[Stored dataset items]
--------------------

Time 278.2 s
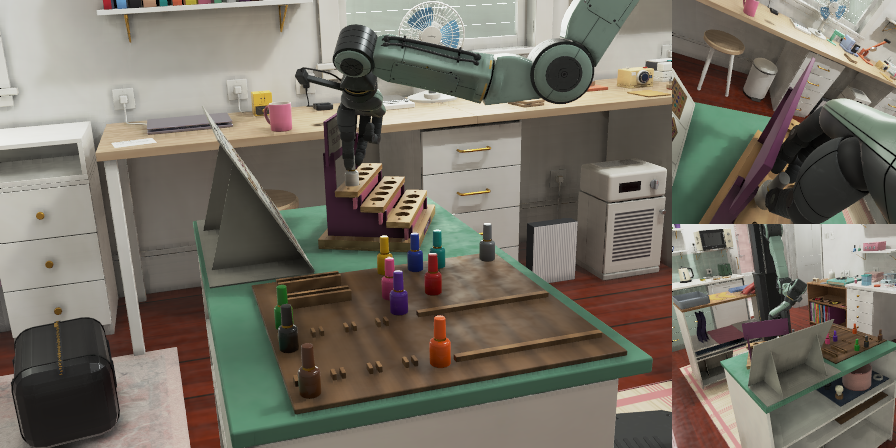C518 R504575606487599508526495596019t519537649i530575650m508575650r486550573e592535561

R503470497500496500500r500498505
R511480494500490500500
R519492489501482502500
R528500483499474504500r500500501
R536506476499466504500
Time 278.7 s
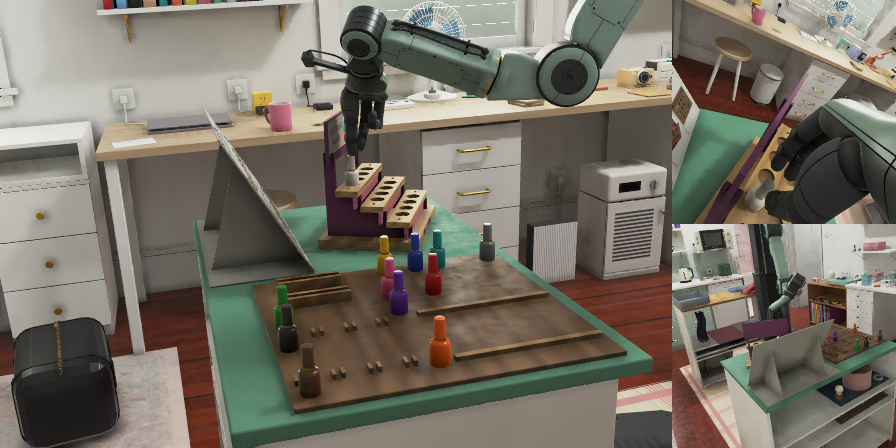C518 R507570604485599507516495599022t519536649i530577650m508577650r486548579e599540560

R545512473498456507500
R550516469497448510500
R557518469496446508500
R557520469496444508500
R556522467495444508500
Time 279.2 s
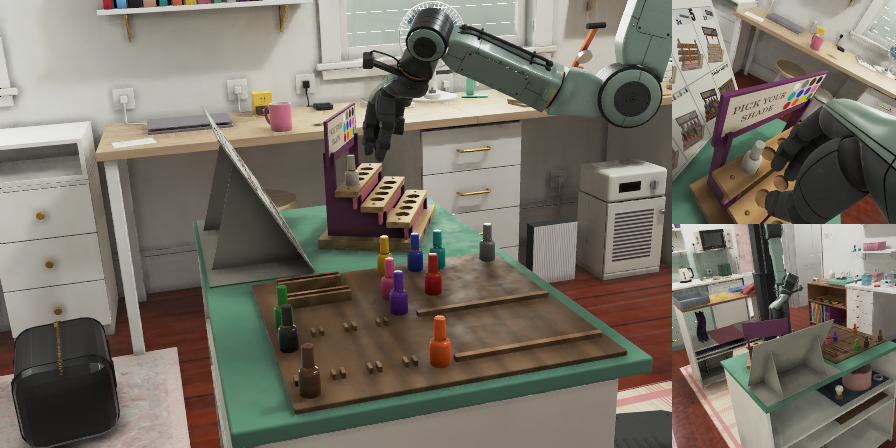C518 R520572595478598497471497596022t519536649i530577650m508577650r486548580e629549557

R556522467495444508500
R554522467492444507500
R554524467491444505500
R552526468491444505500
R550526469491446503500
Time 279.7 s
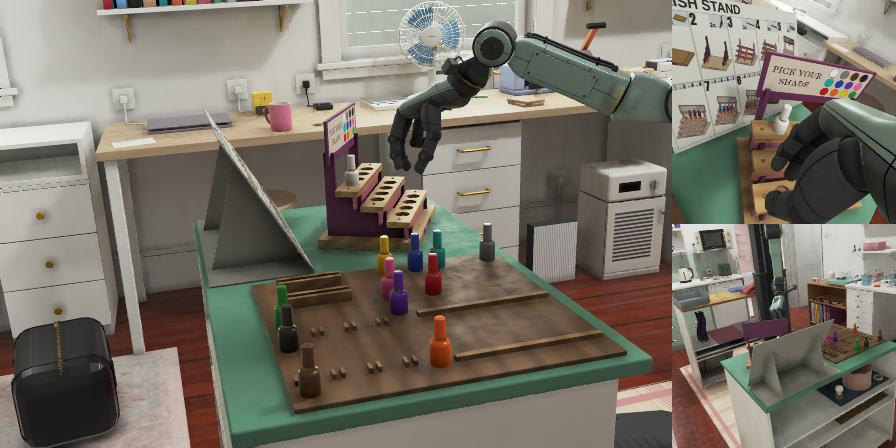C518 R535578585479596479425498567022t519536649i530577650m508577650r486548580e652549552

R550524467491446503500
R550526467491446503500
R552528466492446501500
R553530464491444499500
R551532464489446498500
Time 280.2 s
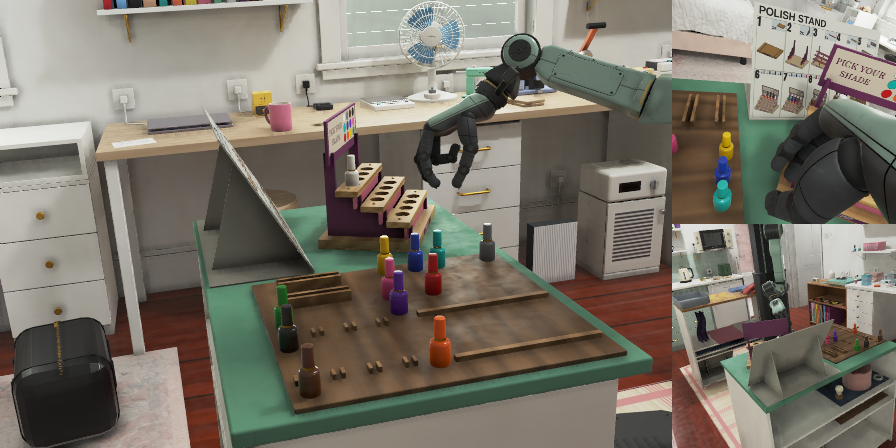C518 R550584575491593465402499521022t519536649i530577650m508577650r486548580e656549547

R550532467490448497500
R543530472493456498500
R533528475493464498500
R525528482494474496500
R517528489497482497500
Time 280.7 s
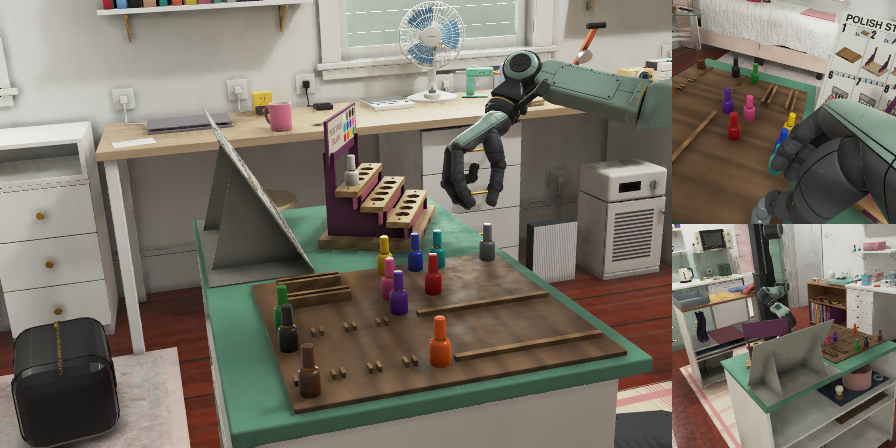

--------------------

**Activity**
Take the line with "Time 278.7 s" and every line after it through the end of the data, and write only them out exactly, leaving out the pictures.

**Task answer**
Time 278.7 s
C518 R507570604485599507516495599022t519536649i530577650m508577650r486548579e599540560

R545512473498456507500
R550516469497448510500
R557518469496446508500
R557520469496444508500
R556522467495444508500
Time 279.2 s
C518 R520572595478598497471497596022t519536649i530577650m508577650r486548580e629549557

R556522467495444508500
R554522467492444507500
R554524467491444505500
R552526468491444505500
R550526469491446503500
Time 279.7 s
C518 R535578585479596479425498567022t519536649i530577650m508577650r486548580e652549552

R550524467491446503500
R550526467491446503500
R552528466492446501500
R553530464491444499500
R551532464489446498500
Time 280.2 s
C518 R550584575491593465402499521022t519536649i530577650m508577650r486548580e656549547

R550532467490448497500
R543530472493456498500
R533528475493464498500
R525528482494474496500
R517528489497482497500
Time 280.7 s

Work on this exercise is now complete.